閉鎖された空間に、たくさんの人。人混みなんてごめんだと狩屋は小さく溜め息をついた。
今日は朝錬。しかし、寝坊してしまったから電車でないと間に合わない。仕方なく電車を利用することになったが、他人と密着せざるを得ない状況に、再びため息が漏れた。
動き出して数分。狩屋は、違和感に眉を寄せた。
(ったく、誰だよ)
最初は動いたひずみで手が当たったのだと思っていたが、どうやら違うらしい。
その手は、確かな意思で狩屋の尻を撫でていた。
「…っ?!」
今度は、学生服の上から股間を触り始めた。ありえない。狩屋はぎ、っと後ろにいるらしい痴漢を睨んだが、その刹那、大きい目を何度も瞬きさせて驚いた。
(名前さん…!)
そこには微笑を浮かべた先輩である名前が立っていた。
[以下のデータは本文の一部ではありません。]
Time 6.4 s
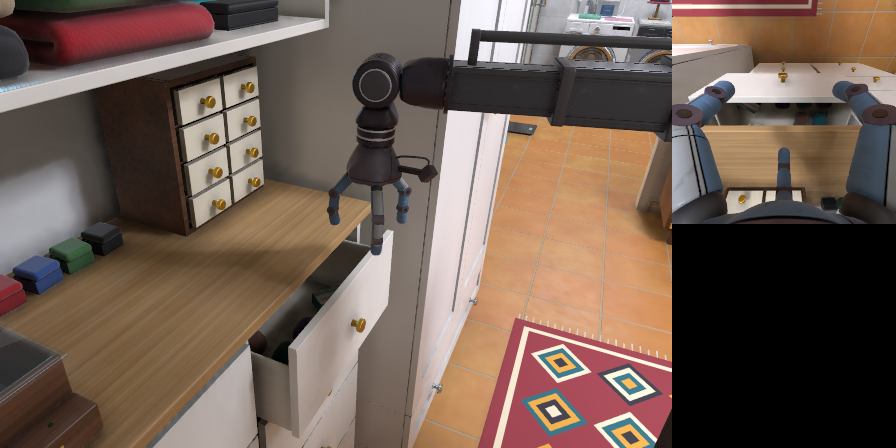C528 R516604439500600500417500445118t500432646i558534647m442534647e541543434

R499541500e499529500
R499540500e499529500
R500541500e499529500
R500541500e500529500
意外な人物に狩屋は動揺を隠せない。
そんなことをしてるうちにもペニスを下着の上からなぞられる。
「…おはよう狩屋」
「え…あ、名前さん…!」
狩屋のペニスを、ぐり、ぐりと下着越しに扱きながら、名前は楽しそうに微笑む。
どうして、名前がこんなことをするのかがわからない。狩屋は疑問で頭がついていかなかったが、与えられる刺激にじわじわと下半身が反応していく。
「意外と狩屋も楽しんでるんだねえ」
「そ、んなこと…っ」
「ココ、もうこんなにして…やーらしい」
彼女は下着をずらして狩屋のペニスに直に触れた。そしてそのまま上下に擦りだす。
「ッ、う、ぁ…ふぁっ」
周囲に聞こえないように、必死に唇を噛みしめても、隙間から漏れる声。後ろからは彼女の楽しそうな笑い声が響く。
もう、ダメだ。そう思った瞬間、ペニスを擦る手が緩くなって衣服を元通りに直された。
「あ、ふ…っ、名前さ…?」
「時間切れだね」
窓の外に目をやると、下車する駅に間もなく到着するようだ。途中で止められても熱は止まらない。それどころかイきたくて、下半身を見ても天を向いて主張している。
これをどうしようかと狩屋は悩んでいると、名前が彼のそこををやわやわ、と揉みながら妖しく微笑んだ。
「ほら、最後までシてあげるからトイレいこう?」
「……はい」
「ふふ、狩屋可愛いなあ」
囁いてきた名前が電車を降りるのを見て、狩屋も彼女の後を追った。
天馬くん、円堂監督、鬼道コーチ、ごめんなさい。今日の朝錬は行けそうにありません。